Modernité pittoresque et individualité collective
Regard sur une proposition de logement type pour la cité-jardin du Pré-Saint-Gervais par l’architecte Félix Dumail.
Introduction à la cité-jardin
Le modèle français de la cité-jardin est une adaptation de la proposition utopique décrite par l’urbaniste anglais Ebenezer Howard dans son livre To-morrow : A Peaceful Path to Real Reform (1898). La seconde édition du livre paraît sous le titre Garden Cities of To-morrow en 1902. L’objectif de la cité-jardin, telle qu’imaginée par Howard, consistait alors à freiner l’exode rural en proposant un concept d’autosuffisance aux habitants de la campagne (1).
L’idée française du début du XXe siècle allie le concept de la cité-jardin au logement ouvrier.

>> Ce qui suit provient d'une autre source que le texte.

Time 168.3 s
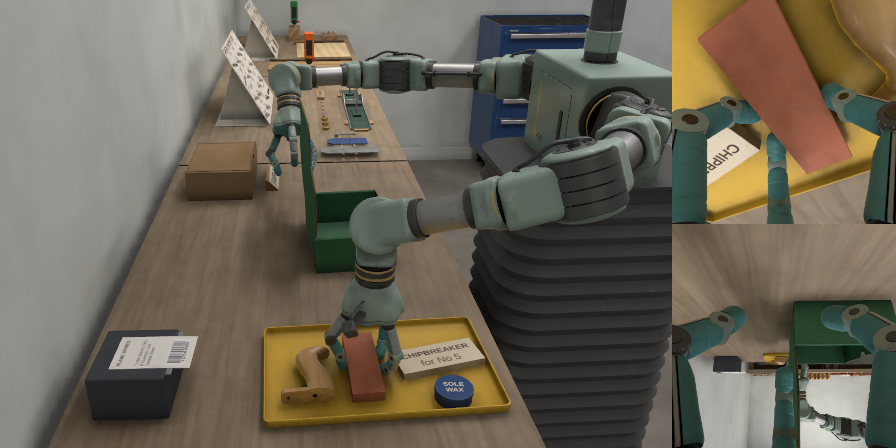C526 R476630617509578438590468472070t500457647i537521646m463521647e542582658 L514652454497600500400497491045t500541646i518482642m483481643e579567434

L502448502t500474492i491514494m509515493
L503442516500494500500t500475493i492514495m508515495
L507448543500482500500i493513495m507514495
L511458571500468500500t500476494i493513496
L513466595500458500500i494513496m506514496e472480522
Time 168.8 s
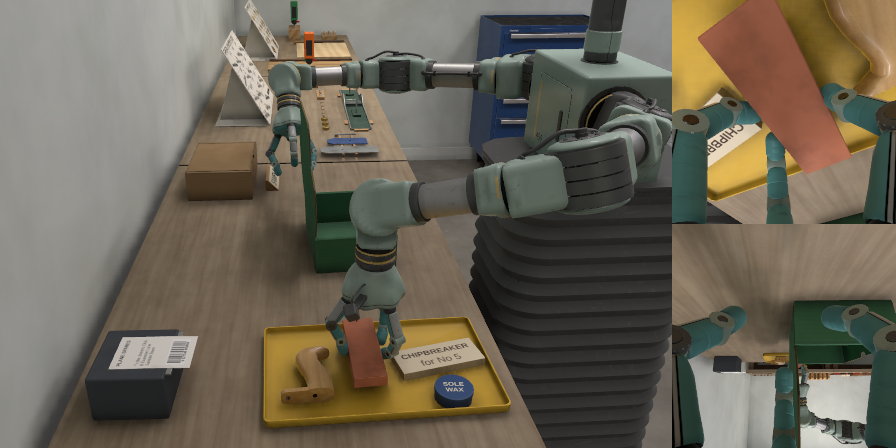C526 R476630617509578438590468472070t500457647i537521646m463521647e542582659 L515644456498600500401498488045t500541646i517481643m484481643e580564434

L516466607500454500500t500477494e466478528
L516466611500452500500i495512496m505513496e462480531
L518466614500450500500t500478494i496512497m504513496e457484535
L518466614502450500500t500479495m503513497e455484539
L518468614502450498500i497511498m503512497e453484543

Trois facteurs permettent de remonter à la source de cette rencontre ; la crise du logement, l’explosion démographique de la banlieue et la reconstruction des villes à l’issue de la Première Guerre mondiale (2).

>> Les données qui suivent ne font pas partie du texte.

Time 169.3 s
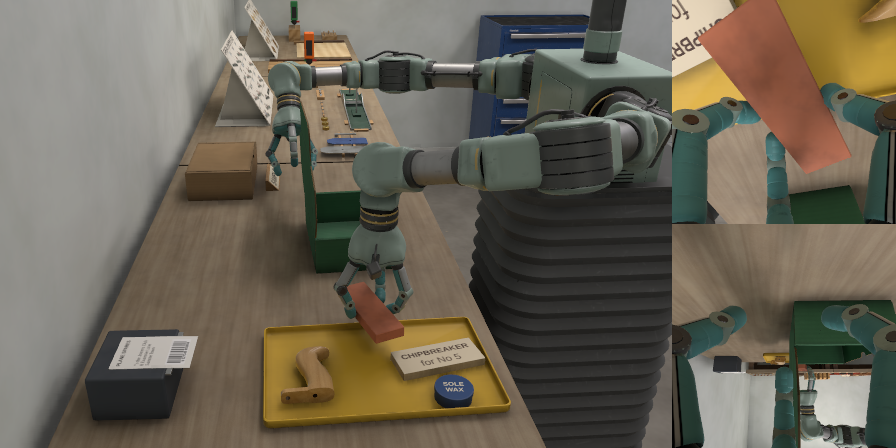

« La cité-jardin mêle habitat (individuel et collectif), nature (du jardin privatif à l’aménagement paysager de l’espace public) et équipement (social, culturel, scolaire…). Conçue à l’échelle d’une ville ou d’un quartier, elle se fonde sur une composition urbaine globale, cohérente en soi et avec son environnement » (3).

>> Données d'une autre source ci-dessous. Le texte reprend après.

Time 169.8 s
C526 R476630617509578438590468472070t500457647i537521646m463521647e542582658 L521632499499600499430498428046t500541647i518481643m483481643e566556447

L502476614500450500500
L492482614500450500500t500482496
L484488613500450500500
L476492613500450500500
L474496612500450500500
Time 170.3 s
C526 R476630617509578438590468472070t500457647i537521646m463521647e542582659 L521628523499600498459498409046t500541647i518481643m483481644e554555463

La cité-jardin du Pré-Saint-Gervais
La cité-jardin du Pré-Saint-Gervais est un projet de l’Office publique d’habitations à bon marché du département de la Seine (1915). Le fondateur et administrateur de l’OPHBM est Henri Sellier. La vision de Sellier est orientée vers « une architecture moderne, à partir de critères utilitaires imposés par une production qui tend à devenir une production de masse » (4). Le projet est attribué en 1927 à l’architecte Félix Dumail, lauréat d’un concours d’habitations bon marché de Paris en 1913. Les directives générales du projet de la cité-jardin du Pré-Saint-Gervais sont d’ordre purement technique ; l’orientation des bâtiments, l’utilisation des voies existantes, la répartition des pavillons individuels et collectifs ainsi que l’établissement de centres de commerce. De plus, Dumail doit composer avec un terrain accidenté et dénivelé (5). Il est attendu de l’architecte de proposer une formule maximisant le confort et les considérations d’hygiène tout en minimisant les coûts. En plus du projet d’aménagement de la cité entière (voir ill. II), l’architecte offre des plans de niveaux (voir ill. III) de logements standardisés afin de simplifier une construction en série. Il propose plusieurs modèles de logements types, allant du studio d’artiste à des formats à plusieurs chambres. Le bâtiment J offre une courbe audacieuse (voir ill. I), les unités qui le composent y sont adaptées grâce à un plan-type unique répété sur chaque étage. Dumail est reconnu pour « ses plans considérés comme des modèles d’aboutissement technique et typologique » (6).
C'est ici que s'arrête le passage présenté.